Stranger Things

Samaritans on the way to Summerfield

By Maria Johnson

It sounds weird to say, but I honestly don’t know how the accident happened.

I remember rolling down the Atlantic & Yadkin Greenway on my mountain bike that Friday afternoon a few months ago.

I remember coming up on the tunnel under U.S. 220, near Summerfield, and noticing that the inside walls had been painted with a bright mural. It looked like something kids had done. Was it flowers in a field?

I remember thinking it was going to be cool to pedal through the artwork and get a closer look.

But I didn’t get that far.

The next thing I knew, I was losing control of the bike and veering off the path.

Had I hit a patch of gravel where the surface changed?

Had my chain slipped?

I have no idea.

I can still feel the sickening realization that I was going down; then the shock of impact followed by a burst of pain in my shoulder; and the instant knowledge that something was broken — but not my head, thanks to my helmet.

My next memory is of three people moving toward me: a young man and woman, and, behind them, an older man with a big black-and-white dog.

The young man helped me up and allowed me to lean on him, which was a good thing because my legs were shaking. I could not have stood on my own.

He walked me over to the tunnel and suggested that I sit with my back against the wall. He asked several questions, which, even through my daze, I could tell were designed to assess my mental and physical state.

“Are you a medical person?” I asked. “Because you talk like it.”

He smiled and said no. But he’d been a lifeguard at YMCA camps and knew a lot about first aid.

The young woman pointed out the bloody scrapes on my right leg and arm.

“It’s her shoulder that I’m worried about,” he said, staring at my right collarbone.

I tried to glance down. I couldn’t see much. I didn’t really want to.

He asked if there was someone he could call.

“My husband, Jeff.”

“Do you know his number?”

“Yeah, I know his number.”

Looking back, I think it’s a small miracle that the young man — whose name I later learned was Jacob — did not call my husband and say, “Your banged-up, coherent, smart-ass wife just wrecked her bike on the greenway.
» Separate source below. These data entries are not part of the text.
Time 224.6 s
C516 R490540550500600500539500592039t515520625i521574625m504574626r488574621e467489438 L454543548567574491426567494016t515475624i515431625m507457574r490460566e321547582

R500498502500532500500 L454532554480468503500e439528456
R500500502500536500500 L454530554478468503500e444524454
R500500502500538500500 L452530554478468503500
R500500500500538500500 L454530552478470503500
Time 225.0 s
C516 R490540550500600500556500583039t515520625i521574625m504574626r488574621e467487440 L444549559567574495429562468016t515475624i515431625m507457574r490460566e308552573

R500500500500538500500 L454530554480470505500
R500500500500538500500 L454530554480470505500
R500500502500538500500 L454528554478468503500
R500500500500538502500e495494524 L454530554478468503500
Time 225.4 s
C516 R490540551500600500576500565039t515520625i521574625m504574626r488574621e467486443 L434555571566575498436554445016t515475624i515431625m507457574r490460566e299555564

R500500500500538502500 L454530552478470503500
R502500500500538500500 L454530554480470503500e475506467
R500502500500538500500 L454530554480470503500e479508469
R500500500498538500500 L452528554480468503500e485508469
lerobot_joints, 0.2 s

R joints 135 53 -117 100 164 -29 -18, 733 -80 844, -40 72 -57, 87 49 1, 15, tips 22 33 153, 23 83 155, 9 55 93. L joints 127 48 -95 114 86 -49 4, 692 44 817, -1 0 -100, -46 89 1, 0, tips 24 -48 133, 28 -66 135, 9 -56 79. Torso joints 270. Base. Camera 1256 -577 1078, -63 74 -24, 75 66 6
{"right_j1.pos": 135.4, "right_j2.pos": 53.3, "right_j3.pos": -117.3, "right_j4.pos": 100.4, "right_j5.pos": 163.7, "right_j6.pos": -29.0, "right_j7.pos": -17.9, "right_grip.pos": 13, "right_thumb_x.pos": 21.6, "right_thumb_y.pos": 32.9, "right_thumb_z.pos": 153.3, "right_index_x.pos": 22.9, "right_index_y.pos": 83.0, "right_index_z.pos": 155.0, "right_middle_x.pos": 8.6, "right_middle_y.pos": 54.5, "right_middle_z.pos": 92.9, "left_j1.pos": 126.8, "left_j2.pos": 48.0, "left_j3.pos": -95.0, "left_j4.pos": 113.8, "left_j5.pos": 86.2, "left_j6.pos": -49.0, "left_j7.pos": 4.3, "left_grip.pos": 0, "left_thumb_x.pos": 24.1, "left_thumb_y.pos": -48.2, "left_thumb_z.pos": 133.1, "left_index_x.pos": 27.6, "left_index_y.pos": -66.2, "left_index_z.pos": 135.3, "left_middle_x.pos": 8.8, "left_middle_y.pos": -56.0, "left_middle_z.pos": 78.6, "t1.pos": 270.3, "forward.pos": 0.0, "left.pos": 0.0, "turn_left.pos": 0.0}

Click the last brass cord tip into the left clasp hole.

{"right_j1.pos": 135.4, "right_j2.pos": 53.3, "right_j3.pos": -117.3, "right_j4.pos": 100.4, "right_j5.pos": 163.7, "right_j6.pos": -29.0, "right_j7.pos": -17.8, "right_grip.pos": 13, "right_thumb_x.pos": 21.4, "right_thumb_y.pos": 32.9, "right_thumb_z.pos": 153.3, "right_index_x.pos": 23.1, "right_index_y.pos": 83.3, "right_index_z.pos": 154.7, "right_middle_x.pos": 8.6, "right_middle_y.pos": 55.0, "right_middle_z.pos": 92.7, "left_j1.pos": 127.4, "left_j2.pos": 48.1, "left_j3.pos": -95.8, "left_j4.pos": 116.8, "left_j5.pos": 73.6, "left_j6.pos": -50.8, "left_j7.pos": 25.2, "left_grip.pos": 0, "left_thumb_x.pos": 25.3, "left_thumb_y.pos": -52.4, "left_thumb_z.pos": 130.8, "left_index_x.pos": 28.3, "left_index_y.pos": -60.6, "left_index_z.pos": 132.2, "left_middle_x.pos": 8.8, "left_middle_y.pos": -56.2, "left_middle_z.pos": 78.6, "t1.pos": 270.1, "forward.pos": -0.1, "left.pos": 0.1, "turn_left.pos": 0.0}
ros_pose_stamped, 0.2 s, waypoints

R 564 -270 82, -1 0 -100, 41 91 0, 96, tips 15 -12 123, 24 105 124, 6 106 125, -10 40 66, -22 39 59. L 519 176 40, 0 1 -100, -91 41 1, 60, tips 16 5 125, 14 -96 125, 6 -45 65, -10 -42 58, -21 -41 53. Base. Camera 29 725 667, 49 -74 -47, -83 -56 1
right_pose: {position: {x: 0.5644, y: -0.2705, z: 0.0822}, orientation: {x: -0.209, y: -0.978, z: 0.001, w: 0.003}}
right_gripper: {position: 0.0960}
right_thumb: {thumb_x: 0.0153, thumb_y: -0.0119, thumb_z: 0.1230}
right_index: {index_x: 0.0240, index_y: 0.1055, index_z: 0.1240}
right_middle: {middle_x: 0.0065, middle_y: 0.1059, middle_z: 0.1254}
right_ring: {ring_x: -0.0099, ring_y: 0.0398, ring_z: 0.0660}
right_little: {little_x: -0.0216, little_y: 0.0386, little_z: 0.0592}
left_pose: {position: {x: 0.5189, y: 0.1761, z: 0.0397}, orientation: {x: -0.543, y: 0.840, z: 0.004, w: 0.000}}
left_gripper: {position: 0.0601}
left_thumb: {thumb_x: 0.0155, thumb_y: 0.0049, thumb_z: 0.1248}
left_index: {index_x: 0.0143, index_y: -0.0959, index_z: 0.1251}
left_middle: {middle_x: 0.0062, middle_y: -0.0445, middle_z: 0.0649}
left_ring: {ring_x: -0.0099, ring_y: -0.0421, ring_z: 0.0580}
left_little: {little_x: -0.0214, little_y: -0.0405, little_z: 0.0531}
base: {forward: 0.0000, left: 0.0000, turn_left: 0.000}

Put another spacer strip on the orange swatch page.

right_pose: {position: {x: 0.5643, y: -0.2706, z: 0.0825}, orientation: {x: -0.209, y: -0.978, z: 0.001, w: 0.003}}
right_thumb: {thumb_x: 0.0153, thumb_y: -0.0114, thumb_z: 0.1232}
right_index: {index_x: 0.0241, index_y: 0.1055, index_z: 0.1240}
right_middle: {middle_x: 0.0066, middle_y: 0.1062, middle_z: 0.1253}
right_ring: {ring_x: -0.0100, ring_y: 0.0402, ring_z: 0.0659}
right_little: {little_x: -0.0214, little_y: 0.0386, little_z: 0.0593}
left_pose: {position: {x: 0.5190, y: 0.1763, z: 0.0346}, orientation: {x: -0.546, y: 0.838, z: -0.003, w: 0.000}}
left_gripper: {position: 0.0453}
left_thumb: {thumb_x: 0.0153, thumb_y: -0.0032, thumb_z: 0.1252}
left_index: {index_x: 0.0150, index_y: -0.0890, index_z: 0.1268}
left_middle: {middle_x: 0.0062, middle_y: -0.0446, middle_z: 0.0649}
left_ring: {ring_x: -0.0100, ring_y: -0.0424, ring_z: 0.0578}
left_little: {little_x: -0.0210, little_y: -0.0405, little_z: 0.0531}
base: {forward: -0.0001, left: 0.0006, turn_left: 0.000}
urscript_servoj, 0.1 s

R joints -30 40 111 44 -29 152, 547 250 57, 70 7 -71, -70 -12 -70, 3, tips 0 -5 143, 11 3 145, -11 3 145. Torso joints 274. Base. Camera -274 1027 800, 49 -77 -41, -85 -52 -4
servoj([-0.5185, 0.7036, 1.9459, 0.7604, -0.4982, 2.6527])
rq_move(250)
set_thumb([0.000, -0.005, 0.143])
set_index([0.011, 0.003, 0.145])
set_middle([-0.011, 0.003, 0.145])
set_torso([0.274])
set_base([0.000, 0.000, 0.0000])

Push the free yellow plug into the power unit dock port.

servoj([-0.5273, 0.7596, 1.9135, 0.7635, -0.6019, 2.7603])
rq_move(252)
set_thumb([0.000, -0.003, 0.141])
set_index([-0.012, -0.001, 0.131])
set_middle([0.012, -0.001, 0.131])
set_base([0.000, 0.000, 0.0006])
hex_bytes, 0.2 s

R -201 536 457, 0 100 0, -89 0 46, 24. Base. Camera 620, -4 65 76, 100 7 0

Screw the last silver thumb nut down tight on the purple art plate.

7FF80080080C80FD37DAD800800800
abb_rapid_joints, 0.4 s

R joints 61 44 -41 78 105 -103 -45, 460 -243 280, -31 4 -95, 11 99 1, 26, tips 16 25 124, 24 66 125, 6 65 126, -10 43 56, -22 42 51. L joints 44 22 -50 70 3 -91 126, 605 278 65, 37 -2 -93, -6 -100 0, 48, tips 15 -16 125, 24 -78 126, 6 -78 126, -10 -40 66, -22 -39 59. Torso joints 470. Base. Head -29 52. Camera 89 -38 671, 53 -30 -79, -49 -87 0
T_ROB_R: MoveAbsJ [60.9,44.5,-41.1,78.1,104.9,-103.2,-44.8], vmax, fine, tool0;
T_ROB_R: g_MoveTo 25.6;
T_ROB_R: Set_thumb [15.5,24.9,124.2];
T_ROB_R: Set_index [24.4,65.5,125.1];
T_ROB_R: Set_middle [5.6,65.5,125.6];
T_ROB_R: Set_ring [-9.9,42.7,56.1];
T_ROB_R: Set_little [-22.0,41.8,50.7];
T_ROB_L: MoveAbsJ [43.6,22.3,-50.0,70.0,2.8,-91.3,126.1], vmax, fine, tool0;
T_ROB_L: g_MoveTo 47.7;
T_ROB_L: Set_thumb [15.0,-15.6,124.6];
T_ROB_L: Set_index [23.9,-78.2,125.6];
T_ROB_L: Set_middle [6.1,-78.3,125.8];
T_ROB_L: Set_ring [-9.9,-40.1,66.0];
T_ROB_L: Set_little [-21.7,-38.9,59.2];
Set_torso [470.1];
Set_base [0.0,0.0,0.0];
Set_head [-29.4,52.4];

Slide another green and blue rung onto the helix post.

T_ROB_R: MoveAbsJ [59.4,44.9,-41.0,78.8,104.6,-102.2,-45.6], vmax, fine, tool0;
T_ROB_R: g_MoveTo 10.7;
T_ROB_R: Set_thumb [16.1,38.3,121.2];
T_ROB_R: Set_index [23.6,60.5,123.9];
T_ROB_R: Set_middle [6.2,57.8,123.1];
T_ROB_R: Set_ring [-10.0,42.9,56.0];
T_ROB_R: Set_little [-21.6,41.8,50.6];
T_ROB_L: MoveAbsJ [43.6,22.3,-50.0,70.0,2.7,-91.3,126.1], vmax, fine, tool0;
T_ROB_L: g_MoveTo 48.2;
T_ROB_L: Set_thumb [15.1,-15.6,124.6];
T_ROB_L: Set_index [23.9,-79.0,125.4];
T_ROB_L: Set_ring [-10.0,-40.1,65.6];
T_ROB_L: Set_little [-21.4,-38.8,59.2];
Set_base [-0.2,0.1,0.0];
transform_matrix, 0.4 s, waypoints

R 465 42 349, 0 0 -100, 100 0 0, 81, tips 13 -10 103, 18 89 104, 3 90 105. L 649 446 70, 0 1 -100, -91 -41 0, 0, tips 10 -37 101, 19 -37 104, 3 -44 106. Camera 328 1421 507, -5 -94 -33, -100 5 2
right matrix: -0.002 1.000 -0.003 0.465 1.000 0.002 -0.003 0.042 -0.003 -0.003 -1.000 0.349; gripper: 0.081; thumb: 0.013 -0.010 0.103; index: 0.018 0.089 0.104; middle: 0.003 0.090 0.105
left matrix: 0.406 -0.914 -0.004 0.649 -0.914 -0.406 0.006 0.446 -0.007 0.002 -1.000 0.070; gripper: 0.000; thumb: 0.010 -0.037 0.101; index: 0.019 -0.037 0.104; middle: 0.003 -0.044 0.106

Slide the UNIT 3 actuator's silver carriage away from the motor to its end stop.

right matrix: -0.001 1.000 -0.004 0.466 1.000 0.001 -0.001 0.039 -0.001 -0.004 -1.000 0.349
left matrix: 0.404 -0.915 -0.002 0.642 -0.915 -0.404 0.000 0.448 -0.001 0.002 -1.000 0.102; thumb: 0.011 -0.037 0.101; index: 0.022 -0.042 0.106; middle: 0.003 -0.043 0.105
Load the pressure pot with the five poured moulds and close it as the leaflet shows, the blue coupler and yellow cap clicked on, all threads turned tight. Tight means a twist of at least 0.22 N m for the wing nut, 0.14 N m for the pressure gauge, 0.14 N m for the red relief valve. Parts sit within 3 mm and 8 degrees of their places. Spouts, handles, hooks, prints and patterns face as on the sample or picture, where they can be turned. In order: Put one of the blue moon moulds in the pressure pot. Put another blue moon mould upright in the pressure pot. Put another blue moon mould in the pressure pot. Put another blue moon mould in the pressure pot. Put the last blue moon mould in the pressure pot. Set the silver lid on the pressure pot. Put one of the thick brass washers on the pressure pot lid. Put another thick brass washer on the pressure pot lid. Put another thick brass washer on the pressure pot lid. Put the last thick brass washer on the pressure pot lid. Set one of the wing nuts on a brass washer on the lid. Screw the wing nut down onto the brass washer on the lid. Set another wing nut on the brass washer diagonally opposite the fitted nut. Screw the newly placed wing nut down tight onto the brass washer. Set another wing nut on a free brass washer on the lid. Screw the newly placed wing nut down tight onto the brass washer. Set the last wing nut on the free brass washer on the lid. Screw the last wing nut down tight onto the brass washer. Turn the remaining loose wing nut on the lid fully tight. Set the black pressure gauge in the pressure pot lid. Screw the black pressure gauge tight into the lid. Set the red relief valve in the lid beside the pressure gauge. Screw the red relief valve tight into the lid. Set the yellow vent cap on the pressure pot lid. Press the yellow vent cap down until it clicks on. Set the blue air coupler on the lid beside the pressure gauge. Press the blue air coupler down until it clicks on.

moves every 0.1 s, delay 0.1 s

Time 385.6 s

Please come get her.”

Instead, Jacob told Jeff where to park and went off to meet him.

Meanwhile the young woman, Joan, and the older man, Robert — along with his dog, Pepper — stayed with me and chatted. It was amazingly amiable, considering the circumstances.

I turned to Joan: “Are you connected to the Y, too?”

No, she said. She had finished her master’s degree in counseling at UNCG and was getting ready to start a new job with a family-focused practice inside a couple of old homes on Spring Street in Greensboro.

“That’s funny,” I said, explaining that this magazine’s first office was in one of those homes.

In that moment, I could see the front room where our young editor hung her dream catcher, the wonky, windowless room that connected the front room to the kitchen. I could see the staircase, the landing, the upstairs room where our crew draped ourselves over armchairs and a futon to laugh and curse and argue and conjure a never-ending stream of story ideas.

Soon, Joan would come to know the same spaces through her work with young children.

A feeling hit me. It was more woo-woo than woozy.

I turned to Robert.

“What about you? Are you retired — to be walking your dog in the middle of the day?” I asked him.

Yes, he said, from the old post office on Banking Street.

Again, the small-world feeling washed over me.

I told him that O.Henry’s second office was in the Dutch-barn-shaped building next door. I used to mention the old post office as a landmark when giving people directions because everyone seemed to know where it was.

“That was a great post office,” I said sincerely.

Robert nodded.

It occurred to me that there must have been times when we were working within Bluetooth range of each other.

So far, only a few yards and years had separated me, Robert and Joan. And now, here we were, the three of us, hanging out under a highway on a Friday afternoon.

It was as if time and space had folded so that we finally met face-to-face just when I needed them most.

“Well,” I said to my tunnel peeps, “I hope no one else shows up because I’m running out of former workplaces to have in common.”

They stayed with me until Jacob returned with Jeff, who whisked me to an emergency room.

Joan and Jacob took my bike — they had a rack on their car — and dropped it off at our house.

Five hours later, an emergency room doctor confirmed that my collarbone was broken in a couple of places

A few days after that, an orthopedist assured me the bones would knit without surgery if I kept my right side quiet for eight weeks.

That was 12 weeks ago.

The road rash scabs have been replaced by shiny, pink skin.

My sling is folded up in a closet.

I’m doing physical therapy to regain strength.

The bone-deep ache is fading.

What persists, though, is the memory of three strangers who ran to my aid. They knew nothing about me — where I lived, how I voted, what I believed, whom I loved.

None of that mattered. They saw I was hurting and — maybe because my need was so obvious — they responded with care.

Once they came closer, we found we had things in common.

It sounds weird to say, but that gave me hope —  in the midst of pain.